Re: [PATCH v3] mm/filemap: Allow arch to request folio size for exec memory
From: Ryan Roberts
Date: Fri Mar 28 2025 - 09:10:07 EST
On 27/03/2025 20:07, Zi Yan wrote:
> On 27 Mar 2025, at 12:44, Matthew Wilcox wrote:
>
>> On Thu, Mar 27, 2025 at 04:06:58PM +0000, Ryan Roberts wrote:
>>> So let's special-case the read(ahead) logic for executable mappings. The
>>> trade-off is performance improvement (due to more efficient storage of
>>> the translations in iTLB) vs potential read amplification (due to
>>> reading too much data around the fault which won't be used), and the
>>> latter is independent of base page size. I've chosen 64K folio size for
>>> arm64 which benefits both the 4K and 16K base page size configs and
>>> shouldn't lead to any read amplification in practice since the old
>>> read-around path was (usually) reading blocks of 128K. I don't
>>> anticipate any write amplification because text is always RO.
>>
>> Is there not also the potential for wasted memory due to ELF alignment?
>> Kalesh talked about it in the MM BOF at the same time that Ted and I
>> were discussing it in the FS BOF. Some coordination required (like
>> maybe Kalesh could have mentioned it to me rathere than assuming I'd be
>> there?)
>>
>>> +#define arch_exec_folio_order() ilog2(SZ_64K >> PAGE_SHIFT)
>>
>> I don't think the "arch" really adds much value here.
>>
>> #define exec_folio_order() get_order(SZ_64K)
>
> How about AMD’s PTE coalescing, which does PTE compression at
> 16KB or 32KB level? It covers 4 16KB and 2 32KB, at least it will
> not hurt AMD PTE coalescing. Starting with 64KB across all arch
> might be simpler to see the performance impact. Just a comment,
> no objection. :)
exec_folio_order() is defined per-architecture and SZ_64K is the arm64 preferred
size.

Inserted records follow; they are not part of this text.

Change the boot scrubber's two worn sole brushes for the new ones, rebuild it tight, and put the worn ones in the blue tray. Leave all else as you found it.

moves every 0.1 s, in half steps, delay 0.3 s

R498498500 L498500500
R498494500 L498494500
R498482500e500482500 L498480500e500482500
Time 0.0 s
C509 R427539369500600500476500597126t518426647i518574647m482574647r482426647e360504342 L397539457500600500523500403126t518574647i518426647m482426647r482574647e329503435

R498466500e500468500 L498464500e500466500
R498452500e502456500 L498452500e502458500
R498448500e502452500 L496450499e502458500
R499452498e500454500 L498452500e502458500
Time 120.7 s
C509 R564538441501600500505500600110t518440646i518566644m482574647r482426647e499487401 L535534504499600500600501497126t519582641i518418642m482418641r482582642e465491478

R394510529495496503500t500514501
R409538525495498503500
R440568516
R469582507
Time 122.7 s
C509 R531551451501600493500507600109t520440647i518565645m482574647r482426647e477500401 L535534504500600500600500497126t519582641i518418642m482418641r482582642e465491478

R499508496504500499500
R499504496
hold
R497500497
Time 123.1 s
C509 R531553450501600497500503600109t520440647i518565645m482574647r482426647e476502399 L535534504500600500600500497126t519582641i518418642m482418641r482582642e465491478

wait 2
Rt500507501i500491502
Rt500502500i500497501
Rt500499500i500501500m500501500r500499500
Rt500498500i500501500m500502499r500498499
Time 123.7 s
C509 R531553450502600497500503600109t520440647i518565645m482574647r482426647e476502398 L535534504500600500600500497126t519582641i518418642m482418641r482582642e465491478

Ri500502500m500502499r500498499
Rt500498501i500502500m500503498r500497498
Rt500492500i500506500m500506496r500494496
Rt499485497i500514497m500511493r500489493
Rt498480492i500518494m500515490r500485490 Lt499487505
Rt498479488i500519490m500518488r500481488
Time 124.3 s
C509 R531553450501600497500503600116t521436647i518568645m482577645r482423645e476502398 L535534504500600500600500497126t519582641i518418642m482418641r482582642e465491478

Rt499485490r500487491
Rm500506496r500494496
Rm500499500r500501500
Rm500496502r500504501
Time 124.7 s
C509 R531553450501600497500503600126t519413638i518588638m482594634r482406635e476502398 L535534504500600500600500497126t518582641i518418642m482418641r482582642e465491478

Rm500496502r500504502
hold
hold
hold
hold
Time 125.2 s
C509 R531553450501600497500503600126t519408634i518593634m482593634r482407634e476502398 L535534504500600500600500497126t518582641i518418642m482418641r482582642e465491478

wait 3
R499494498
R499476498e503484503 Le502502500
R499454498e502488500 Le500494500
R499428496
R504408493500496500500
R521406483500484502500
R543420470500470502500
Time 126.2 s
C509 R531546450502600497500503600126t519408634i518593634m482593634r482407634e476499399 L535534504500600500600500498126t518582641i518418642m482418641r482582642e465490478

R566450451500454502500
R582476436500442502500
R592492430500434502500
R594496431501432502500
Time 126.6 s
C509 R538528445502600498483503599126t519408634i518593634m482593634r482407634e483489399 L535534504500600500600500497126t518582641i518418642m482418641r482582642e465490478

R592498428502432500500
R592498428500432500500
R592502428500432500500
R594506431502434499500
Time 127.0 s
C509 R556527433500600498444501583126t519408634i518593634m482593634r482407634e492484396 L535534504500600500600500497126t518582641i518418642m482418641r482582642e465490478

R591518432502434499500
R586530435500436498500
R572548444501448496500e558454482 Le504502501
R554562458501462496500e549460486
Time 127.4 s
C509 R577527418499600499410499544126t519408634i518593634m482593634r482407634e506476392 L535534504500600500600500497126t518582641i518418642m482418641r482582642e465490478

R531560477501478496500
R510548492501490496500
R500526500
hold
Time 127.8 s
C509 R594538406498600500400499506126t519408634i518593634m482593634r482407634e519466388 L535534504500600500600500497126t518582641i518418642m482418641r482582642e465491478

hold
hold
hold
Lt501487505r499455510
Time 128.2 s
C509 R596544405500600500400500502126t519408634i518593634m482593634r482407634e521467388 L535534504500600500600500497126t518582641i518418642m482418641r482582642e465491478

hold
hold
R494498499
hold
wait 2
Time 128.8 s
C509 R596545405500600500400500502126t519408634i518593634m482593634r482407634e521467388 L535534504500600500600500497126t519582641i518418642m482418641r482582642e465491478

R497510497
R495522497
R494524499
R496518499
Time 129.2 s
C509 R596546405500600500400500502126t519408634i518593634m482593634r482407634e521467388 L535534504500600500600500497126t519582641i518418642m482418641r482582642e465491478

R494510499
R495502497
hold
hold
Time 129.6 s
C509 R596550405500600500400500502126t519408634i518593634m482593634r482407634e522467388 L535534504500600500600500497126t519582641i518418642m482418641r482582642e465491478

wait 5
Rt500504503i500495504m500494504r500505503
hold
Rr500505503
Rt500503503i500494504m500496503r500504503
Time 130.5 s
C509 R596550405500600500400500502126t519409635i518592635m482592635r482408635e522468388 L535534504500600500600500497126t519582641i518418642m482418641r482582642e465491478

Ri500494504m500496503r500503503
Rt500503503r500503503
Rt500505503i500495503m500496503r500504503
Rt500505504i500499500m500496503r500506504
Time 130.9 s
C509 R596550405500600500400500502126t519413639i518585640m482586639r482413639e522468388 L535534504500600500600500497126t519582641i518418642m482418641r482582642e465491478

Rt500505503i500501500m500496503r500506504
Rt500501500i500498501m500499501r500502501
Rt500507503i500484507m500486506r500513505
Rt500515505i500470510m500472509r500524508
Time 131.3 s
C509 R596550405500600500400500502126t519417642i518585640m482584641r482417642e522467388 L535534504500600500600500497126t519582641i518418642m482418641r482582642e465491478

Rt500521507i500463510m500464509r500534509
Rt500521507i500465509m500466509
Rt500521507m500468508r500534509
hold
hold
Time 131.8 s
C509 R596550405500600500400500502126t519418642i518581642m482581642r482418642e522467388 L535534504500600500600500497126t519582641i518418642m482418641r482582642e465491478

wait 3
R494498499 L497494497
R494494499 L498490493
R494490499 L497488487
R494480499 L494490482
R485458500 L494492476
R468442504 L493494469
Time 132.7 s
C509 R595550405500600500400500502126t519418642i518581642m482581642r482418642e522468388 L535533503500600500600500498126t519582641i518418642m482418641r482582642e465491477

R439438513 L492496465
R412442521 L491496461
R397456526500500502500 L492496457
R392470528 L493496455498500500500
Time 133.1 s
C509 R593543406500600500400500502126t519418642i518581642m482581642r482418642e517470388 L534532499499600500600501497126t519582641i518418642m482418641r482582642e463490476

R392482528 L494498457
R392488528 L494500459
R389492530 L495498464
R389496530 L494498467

At the moment x86 is not opted in, but they could choose to opt in with
32K (or whatever else makese sense) if the HW supports coalescing.
I'm not sure if you thought this was global and are arguing against that, or if
you are arguing for it to be global because it will more easily show us
performance regressions earlier if x86 is doing this too?
>
> Best Regards,
> Yan, Zi